Dans l’après 11 septembre 2001, le gouvernement sri lankais réussit à convaincre l’Union européenne et le Canada, des régions du monde abritant une forte diaspora tamoule favorable aux rebelles, de désigner les Tigres comme un groupe terroriste, ce qui nuit à leurs activités de financement. Les Tigres concluent que le gouvernement sri lankais cherche surtout à les affaiblir, plutôt qu’à résoudre le conflit.
En guise de représailles, lors des élections générales de 2005, les Tigres empêchent le vote des citoyens vivant dans le territoire qu’ils contrôlent. Ce boycottage donne la victoire à Mahinda Rajapakse face à un adversaire beaucoup plus conciliant, qui aurait peut-être évité une reprise de la guerre ; une autre erreur majeure pour les rebelles.
Bien en selle, Rajapakse prône la ligne dure en relançant les combats, tout en adoptant une diplomatie astucieuse. Le nouveau président s’appuie sur la Chine et la Russie pour se doter d’un arsenal militaire redoutable, sur l’Iran pour financer ses opérations et sur le Pakistan pour la formation des troupes. L’Inde fournit aussi une aide discrète pour en finir avec Prabhakaran, le leader des Tigres et l’homme le plus recherché depuis le meurtre de Rajiv Gandhi. Jusqu’à la toute fin du conflit, l’appui de la Russie et de la Chine a permis d’éviter que la question sri lankaise soit soulevée au Conseil de sécurité de l’ONU.

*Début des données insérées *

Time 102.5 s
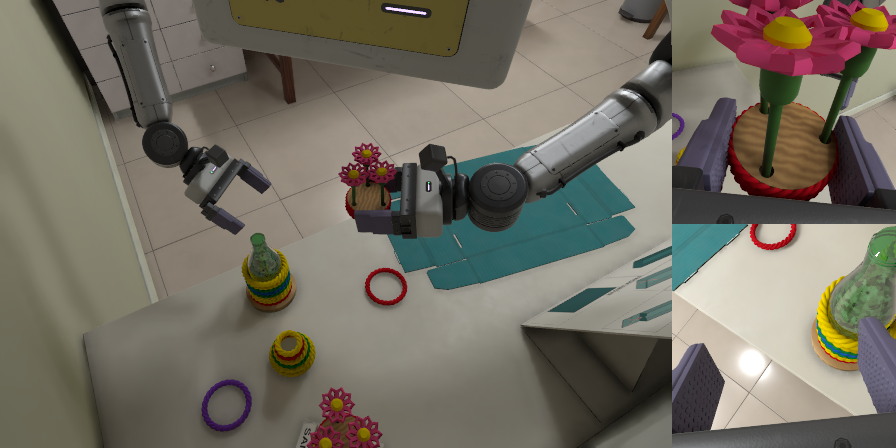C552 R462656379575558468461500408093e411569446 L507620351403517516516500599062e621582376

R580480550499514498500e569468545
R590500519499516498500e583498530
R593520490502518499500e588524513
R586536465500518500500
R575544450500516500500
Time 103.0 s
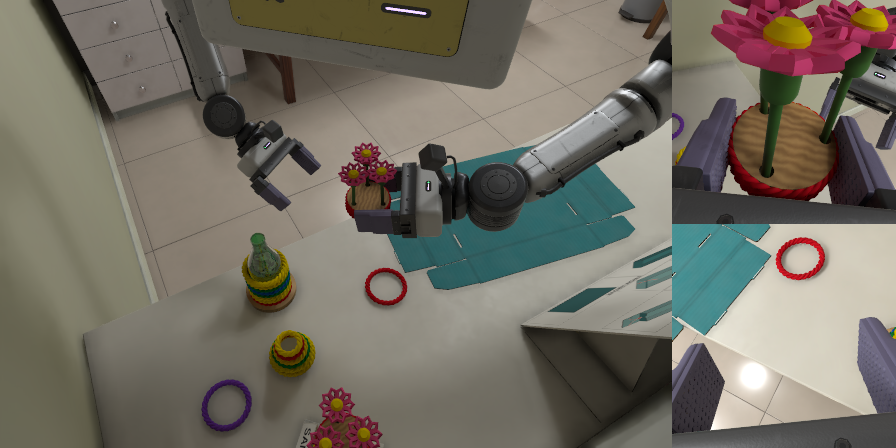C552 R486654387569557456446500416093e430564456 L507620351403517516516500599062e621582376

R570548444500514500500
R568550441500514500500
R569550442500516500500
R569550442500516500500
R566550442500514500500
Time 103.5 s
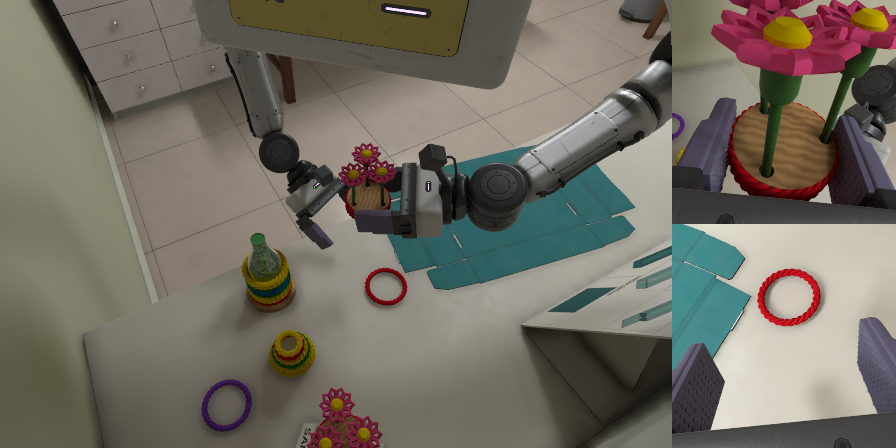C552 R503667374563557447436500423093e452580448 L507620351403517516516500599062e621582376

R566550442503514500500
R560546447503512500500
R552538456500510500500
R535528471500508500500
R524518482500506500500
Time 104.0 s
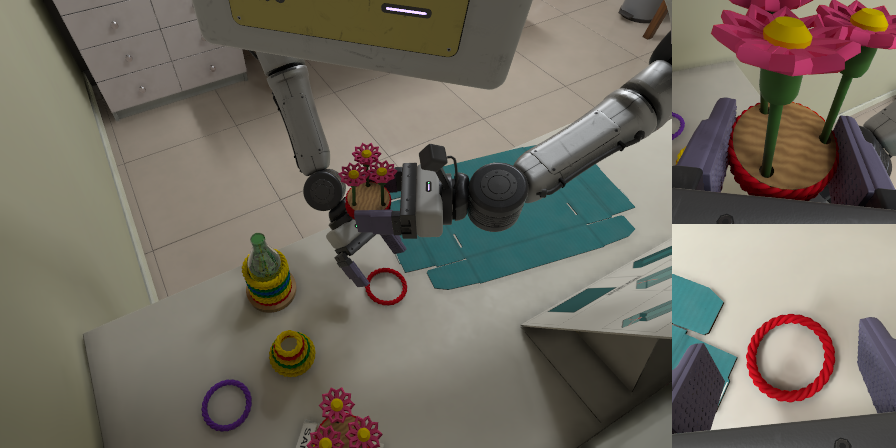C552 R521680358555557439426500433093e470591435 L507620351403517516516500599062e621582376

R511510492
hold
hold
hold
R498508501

Un conflit loin d’être réglé
Avec la défaite des Tigres, c’est maintenant la diaspora qui s’oppose au gouvernement sri lankais. Les Tamouls vivant à l’étranger l’accusent de génocide, d’avoir visé délibérément des civils.
Le président Rajapakse soutient que pour régler la question tamoule, il doit ignorer les Tamouls vivant à l’extérieur du Sri Lanka : « Nous devons trouver une solution au conflit avec les gens d’ici. Cette entente doit être acceptable pour toutes les communautés », a-t-il dit au parlement.
Mais rien n’indique que le gouvernement ait un plan concret à cet égard. Dans une entrevue accordée à la BBC, le député sri lankais d’origine tamoule, R. Sambandan, a résumé les craintes des Tamouls : « Il n’y a aucune vision à propos d’une solution politique. » Tout comme des membres de la diaspora, il prône le modèle fédéral canadien, particulièrement le cas du Québec, pour accommoder les Tamouls au Sri Lanka.
Les Tigres ont été anéantis, mais ce conflit ethnique est loin d’être résolu.